Re: [Classpathx-xml] GNUJAXP.JAR Bug in gnu.xml.pipeline.TextConsumer co
From:
Arnd Beißner
Subject:
Re: [Classpathx-xml] GNUJAXP.JAR Bug in gnu.xml.pipeline.TextConsumer constructor
Date:
Wed, 3 Apr 2002 10:25:21 +0100
First, thank you for taking the time to reply.
> > when the TextConsumer class is used to emit plain XML
> > (not specially handled XHTML), the XML declaration is
> > missing in the output TextConsumer produces.
>
> Not necessarily a bug. And your ad-hoc fix is a NOP,
> since the default encoding (given no XML declaration)
> is already UTF-8 ... as it says in the XML REC! :)
Well, no, it's not really a NOP. Yes, it doesn't change the
encoding, but it DOES cause the xml declaration line to be
written. The XMLWriter implementation differentiates between
UTF8 being set explicitely and UTF8 being implicitely active.
> In such a case, yet another way to ensure there's an XML
> declaration is to just write it directly to the output stream
> yourself... :) But I'd not encourage such tricks, since strings
> are by definition _not encoded_ ... putting any kind of
> encoding declaration in them is error prone, since you may
> not know the encoding that'll be used when it's eventually
> encoded onto some OutputStream.
All true, I just don't see what encodings have to do with
emitting an xml declaration. If there's no defined encoding - fine.
Then the xml declaration just doesn't contain an encoding, but may
still contain a version attribute - besides being there in the first place 8-).
I'm happy to learn good reasons for not emitting an XML declaration
(besides old browser issues), but so far this behaviour makes no sense to me.
If I look at the XMLWriter spec:
> public XMLWriter(java.io.Writer writer)
>
> Constructs a handler which writes all input to the writer,
> and then closes the writer when the document ends. If an
> XML declaration is written onto the output, and this class
> can determine the name of the character encoding for this
> writer, that encoding name will be included in the XML declaration.

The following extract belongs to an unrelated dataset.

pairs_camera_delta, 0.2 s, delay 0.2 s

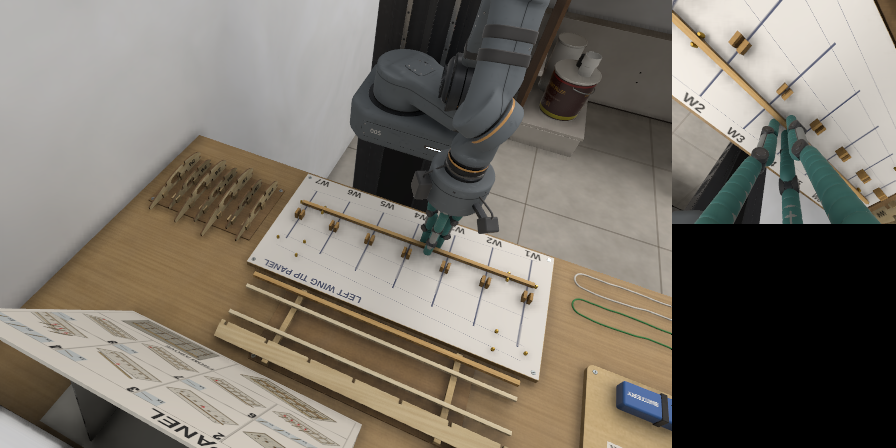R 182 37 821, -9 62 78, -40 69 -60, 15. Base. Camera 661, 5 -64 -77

and at the XMLWriter(Writer writer, String encoding) constructor:
> * Constructs a handler which writes all input to the writer, and then > * closes the writer when the document ends. If an XML declaration is > * written onto the output, this class will use the specified encoding > * name in that declaration. If no encoding name is specified, no > * encoding name will be declared unless this class can otherwise > * determine the name of the character encoding for this writer.
this lets me assume that if don't otherwise prevent emitting an XML declaration (by toggeling canonicalizing or whatever), I will get an xml declaration even if there's no encoding. And I think what the spec says is ok, it just doesn't match the implementation.